Audio & Speech

APC audio watermark beats deepfakes with 98% verification rate

Training-free cryptographic signing layer withstands cropping, re-encoding, and low-pass attacks.

Deep Dive

A team led by Guang Yang has introduced Asymmetric Phase Coding (APC), a training-free audio watermarking technique designed as a cryptographic provenance primitive against deepfake voice attacks. APC embeds Ed25519 digital signatures (64 bytes, FIPS 186-5) into the spectrogram by pseudo-randomly selecting STFT phase bins and applying a redundant quantization-index-modulation (QIM) code on log-magnitude differences of adjacent bin pairs. Reed-Solomon error correction ensures reliable extraction even after heavy signal degradation. The watermark is blind-extractable and non-repudiable, meaning anyone with the public key can verify authenticity without needing the original audio.
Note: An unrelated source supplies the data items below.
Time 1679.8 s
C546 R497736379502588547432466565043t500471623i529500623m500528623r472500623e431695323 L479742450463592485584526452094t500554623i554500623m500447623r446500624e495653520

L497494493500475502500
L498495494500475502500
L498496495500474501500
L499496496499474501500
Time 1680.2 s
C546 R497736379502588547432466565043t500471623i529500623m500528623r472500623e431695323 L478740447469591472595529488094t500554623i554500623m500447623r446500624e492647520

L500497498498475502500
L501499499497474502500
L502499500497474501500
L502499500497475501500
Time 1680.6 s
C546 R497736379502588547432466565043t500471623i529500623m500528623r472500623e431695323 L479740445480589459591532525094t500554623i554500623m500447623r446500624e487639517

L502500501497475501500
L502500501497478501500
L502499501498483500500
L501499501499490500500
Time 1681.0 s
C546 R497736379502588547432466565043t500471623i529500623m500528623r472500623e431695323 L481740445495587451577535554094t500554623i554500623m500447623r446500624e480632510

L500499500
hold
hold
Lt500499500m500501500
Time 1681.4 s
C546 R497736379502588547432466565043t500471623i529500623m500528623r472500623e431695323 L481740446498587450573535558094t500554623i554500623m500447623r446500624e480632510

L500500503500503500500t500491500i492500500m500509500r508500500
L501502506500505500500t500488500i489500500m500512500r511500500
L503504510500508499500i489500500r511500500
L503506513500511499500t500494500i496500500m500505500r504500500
On 1,000 LibriSpeech test-clean clips (10s each, 44.1 kHz), APC was evaluated against eight attack conditions—including 20% end-cropping, 8 kHz low-pass filtering, FLAC re-encoding, MP3 at 128 kbps, and OGG-Vorbis at 128 kbps. It achieved cryptographic verification rates between 97.5% and 98.3% across all attacks, with mean PESQ audio quality of 3.02 and tens-of-milliseconds CPU latency. The authors compared APC against neural baselines (AudioSeal, WavMark, SilentCipher) and also quantified an adaptive white-box erasure attack. Code, keys, and metadata are released for reproducibility.

Key Points
  • APC uses Ed25519 digital signatures (64 bytes) combined with Reed-Solomon error correction and STFT phase-bin selection for a compact, blind-extractable watermark.
  • Achieves 97.5%–98.3% verification across 8 attack conditions (cropping, re-encoding, filtering) at mean PESQ=3.02 and tens-of-milliseconds CPU latency.
  • Training-free and non-repudiable; explicitly compared against AudioSeal, WavMark, and SilentCipher with open-source code and keys.

Why It Matters

Enables auditable, cryptographically verifiable audio provenance without training—critical for trust in voice-based systems against deepfakes.